これでマクロのメインの処理部の内容は終了です。
後処理
SEL.Clear
If BodyCount = 0 Then
MsgBox “空のボディーがありません。”
Else
MsgBox BodyCount & “個のボディーを削除しました。”
End If
最後にマクロ終了時の処理を行います。
まずはループ用にボディーをすべて選択状態にしていたので、ここで「SEL.Clear」を使ってすべて解除しておきます。(マクロ終了時に選択状態のままでもいいという場合はこのコードは必要ありません)
最後にマクロ完了を兼ねて、削除したボディーの数をメッセージボックスで表示します。またそれと同時に削除したボディーが0個、つまりは空のボディーが無かった場合もその旨をメッセージボックスで表示します。
削除したボディーの数ははじめに宣言していたBodyCountに代入されています。これはマクロのメイン処理部のループ内の「BodyCount = BodyCount + 1 」のコードにより削除毎にカウントしていたためです。

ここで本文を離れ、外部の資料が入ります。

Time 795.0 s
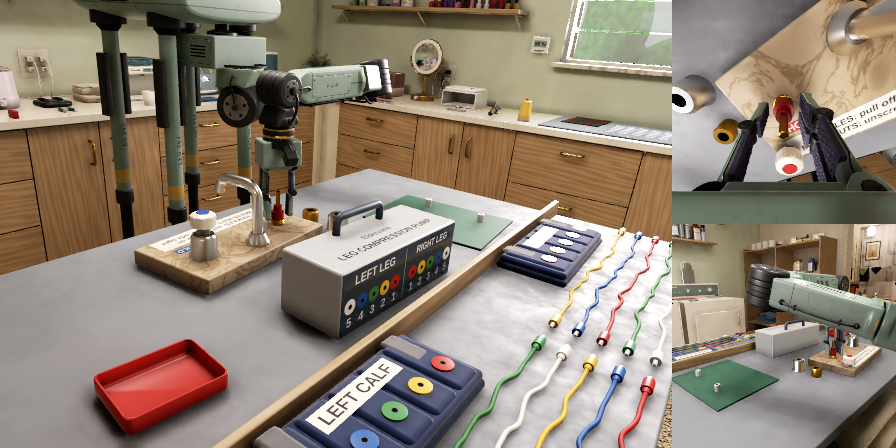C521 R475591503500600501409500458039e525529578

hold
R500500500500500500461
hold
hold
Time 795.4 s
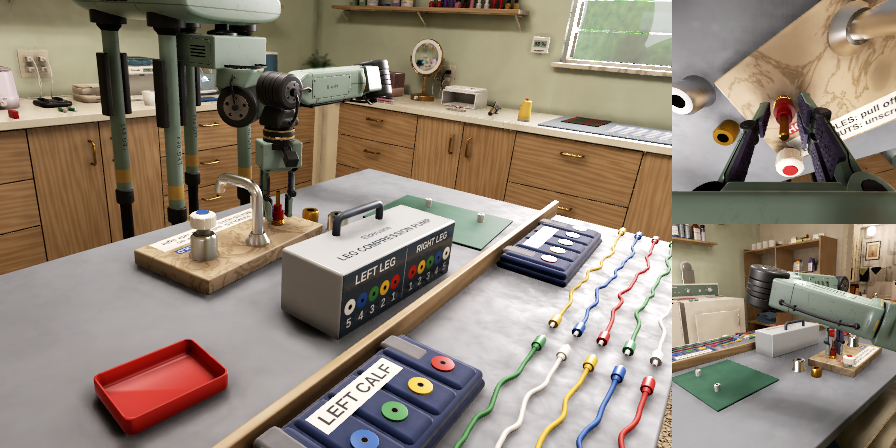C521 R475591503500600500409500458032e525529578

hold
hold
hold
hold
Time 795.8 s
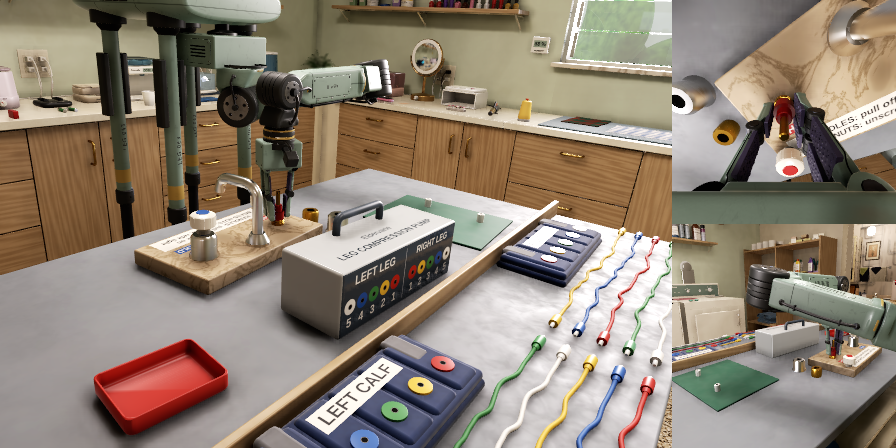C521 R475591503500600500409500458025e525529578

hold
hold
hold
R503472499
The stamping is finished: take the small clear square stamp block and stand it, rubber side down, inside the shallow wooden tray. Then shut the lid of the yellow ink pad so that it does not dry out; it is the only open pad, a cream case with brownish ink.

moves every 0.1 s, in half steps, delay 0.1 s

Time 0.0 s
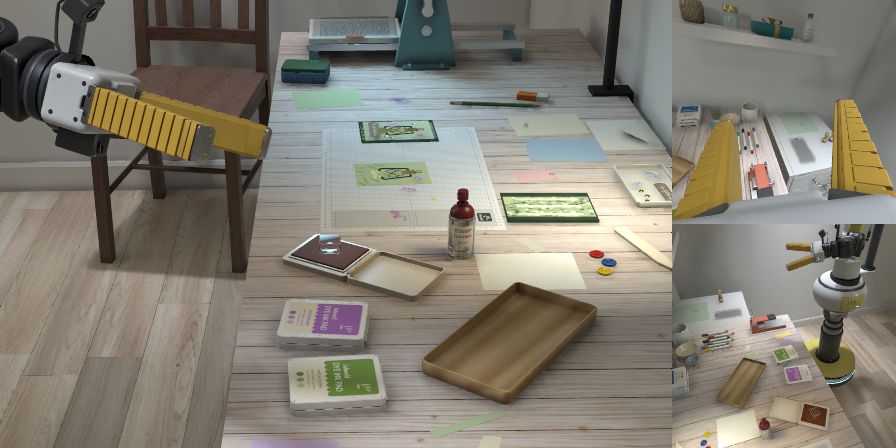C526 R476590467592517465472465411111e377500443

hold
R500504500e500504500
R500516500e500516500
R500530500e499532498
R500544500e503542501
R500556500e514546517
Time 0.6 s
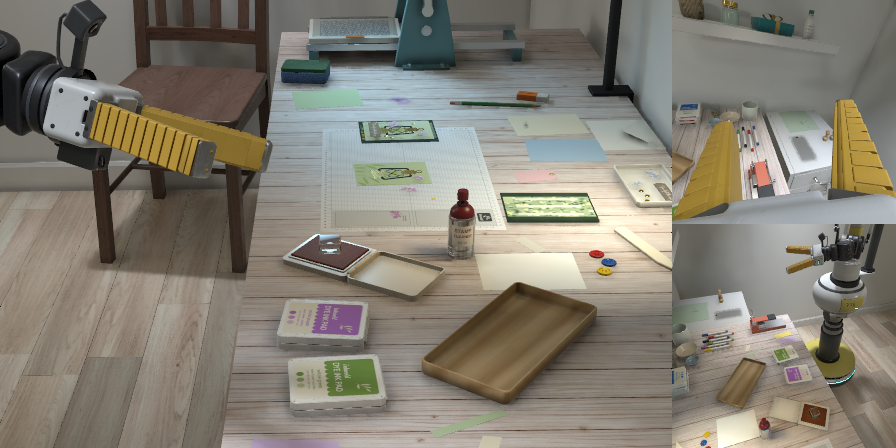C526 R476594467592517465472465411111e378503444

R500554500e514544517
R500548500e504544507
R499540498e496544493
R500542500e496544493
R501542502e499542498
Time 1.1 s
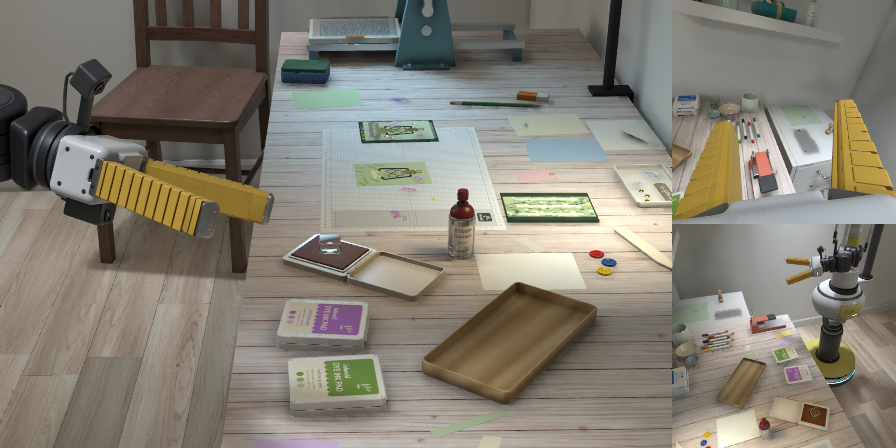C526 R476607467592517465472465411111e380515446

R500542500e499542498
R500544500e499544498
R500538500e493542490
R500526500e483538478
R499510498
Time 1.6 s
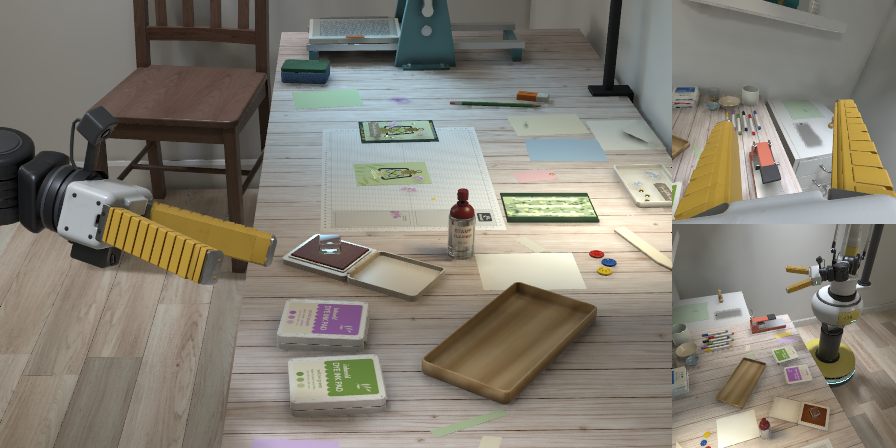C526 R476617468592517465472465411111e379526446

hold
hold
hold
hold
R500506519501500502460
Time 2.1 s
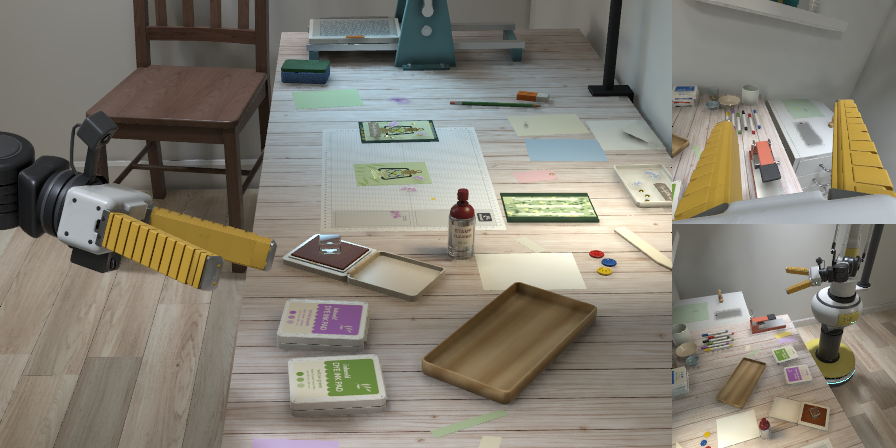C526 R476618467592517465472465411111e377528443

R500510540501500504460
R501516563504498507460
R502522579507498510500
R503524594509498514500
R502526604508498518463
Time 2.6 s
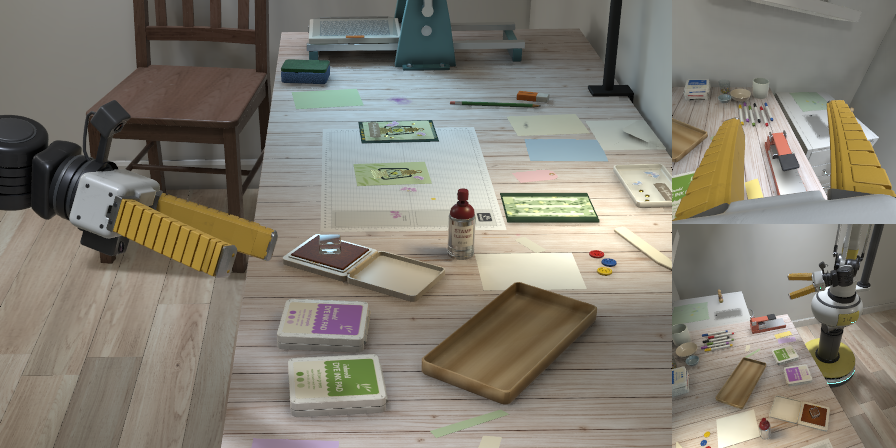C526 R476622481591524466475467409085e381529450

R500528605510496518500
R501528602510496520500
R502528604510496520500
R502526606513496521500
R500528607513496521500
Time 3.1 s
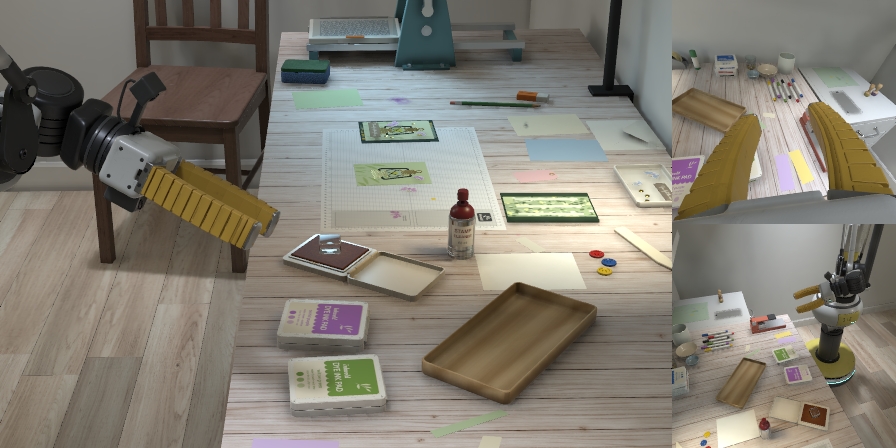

つまりまとめるとBodyCountが0の場合は何も削除しておらず、BodyCountが0でない場合はBodyCount個のボディーが削除されたということです。これをIf文で条件分岐させることでそれぞれの状況に合わせたメッセージを表示することができます。
お疲れさまでした!!
まとめ
今回は「空のボディーを一括で削除するマクロ」のコード解説でした。
コード自体はあまり長くないのですが、解説するとどうしても長くなってしまうため少し理解するのが難しいかもしれません。ただ徐々に理解できるようになっていくため部分ごとに分けて少しずつ理解できるよう勉強を続けることが大事です。
はじめのうちは、こういった既にできているマクロのコードを見るのもいいですが、よりVBAを理解したい場合は実際に自分で考えながらマクロを作るのが一番です。VBAコードを見るのに慣れてきたら自分の考えたオリジナルマクロを作成していきましょう。